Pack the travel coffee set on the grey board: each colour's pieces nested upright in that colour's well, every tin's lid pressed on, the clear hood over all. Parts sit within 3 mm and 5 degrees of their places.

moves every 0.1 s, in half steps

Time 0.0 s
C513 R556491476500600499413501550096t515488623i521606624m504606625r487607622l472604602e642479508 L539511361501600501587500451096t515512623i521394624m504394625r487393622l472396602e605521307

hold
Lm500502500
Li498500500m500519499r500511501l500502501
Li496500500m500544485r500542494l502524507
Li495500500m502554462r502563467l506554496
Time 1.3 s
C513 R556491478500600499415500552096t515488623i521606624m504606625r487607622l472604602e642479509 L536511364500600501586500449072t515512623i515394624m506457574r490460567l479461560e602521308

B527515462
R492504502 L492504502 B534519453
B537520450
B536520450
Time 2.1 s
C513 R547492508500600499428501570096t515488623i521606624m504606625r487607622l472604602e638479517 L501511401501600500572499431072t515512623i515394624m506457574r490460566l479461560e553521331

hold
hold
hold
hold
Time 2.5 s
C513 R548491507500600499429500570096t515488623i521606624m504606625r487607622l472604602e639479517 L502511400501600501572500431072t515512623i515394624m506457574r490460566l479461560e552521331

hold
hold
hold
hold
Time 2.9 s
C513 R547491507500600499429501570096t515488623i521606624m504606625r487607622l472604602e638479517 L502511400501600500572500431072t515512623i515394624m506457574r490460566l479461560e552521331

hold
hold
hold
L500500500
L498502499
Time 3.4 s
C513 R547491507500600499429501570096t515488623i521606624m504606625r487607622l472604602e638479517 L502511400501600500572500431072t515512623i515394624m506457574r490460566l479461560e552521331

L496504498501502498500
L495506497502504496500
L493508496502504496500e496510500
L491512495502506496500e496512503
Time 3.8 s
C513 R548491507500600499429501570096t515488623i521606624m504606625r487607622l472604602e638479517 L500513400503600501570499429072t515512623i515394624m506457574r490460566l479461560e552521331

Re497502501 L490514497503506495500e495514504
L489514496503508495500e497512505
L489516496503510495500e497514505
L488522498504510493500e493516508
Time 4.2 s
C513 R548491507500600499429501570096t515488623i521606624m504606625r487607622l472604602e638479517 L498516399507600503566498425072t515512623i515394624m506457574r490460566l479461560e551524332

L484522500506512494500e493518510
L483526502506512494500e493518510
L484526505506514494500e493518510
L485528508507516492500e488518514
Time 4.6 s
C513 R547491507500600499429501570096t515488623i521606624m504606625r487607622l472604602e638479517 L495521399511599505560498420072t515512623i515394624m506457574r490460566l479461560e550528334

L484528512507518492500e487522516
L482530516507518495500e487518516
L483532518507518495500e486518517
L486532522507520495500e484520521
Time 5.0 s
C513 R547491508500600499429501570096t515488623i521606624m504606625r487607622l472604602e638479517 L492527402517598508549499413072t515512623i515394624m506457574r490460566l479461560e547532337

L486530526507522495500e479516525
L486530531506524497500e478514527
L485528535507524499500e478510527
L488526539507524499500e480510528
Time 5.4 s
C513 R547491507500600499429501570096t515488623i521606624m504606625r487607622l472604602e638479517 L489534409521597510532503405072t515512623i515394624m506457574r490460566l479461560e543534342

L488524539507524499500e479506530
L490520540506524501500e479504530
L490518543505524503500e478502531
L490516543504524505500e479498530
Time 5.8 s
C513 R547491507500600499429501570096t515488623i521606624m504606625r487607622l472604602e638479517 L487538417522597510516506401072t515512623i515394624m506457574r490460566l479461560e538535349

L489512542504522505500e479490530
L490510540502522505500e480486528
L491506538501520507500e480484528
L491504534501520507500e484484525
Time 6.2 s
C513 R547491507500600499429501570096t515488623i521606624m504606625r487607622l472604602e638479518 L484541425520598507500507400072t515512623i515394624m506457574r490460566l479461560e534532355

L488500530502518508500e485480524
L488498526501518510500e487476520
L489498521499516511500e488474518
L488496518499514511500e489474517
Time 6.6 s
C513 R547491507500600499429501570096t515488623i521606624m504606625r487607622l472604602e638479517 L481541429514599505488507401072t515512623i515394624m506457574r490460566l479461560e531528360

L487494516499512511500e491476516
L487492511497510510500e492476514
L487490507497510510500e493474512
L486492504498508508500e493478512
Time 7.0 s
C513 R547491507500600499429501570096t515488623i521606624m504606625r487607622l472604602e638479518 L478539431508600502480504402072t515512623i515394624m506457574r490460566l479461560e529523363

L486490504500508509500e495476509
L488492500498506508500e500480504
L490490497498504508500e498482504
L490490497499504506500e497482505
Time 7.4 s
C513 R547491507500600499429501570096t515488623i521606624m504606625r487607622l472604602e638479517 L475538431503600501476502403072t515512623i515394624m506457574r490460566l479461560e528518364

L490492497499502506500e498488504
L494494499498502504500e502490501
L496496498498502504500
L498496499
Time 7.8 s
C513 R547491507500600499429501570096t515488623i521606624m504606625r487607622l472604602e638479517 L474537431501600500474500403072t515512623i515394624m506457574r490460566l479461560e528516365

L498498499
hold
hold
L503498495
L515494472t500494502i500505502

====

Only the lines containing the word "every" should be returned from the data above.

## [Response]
Pack the travel coffee set on the grey board: each colour's pieces nested upright in that colour's well, every tin's lid pressed on, the clear hood over all. Parts sit within 3 mm and 5 degrees of their places.
moves every 0.1 s, in half steps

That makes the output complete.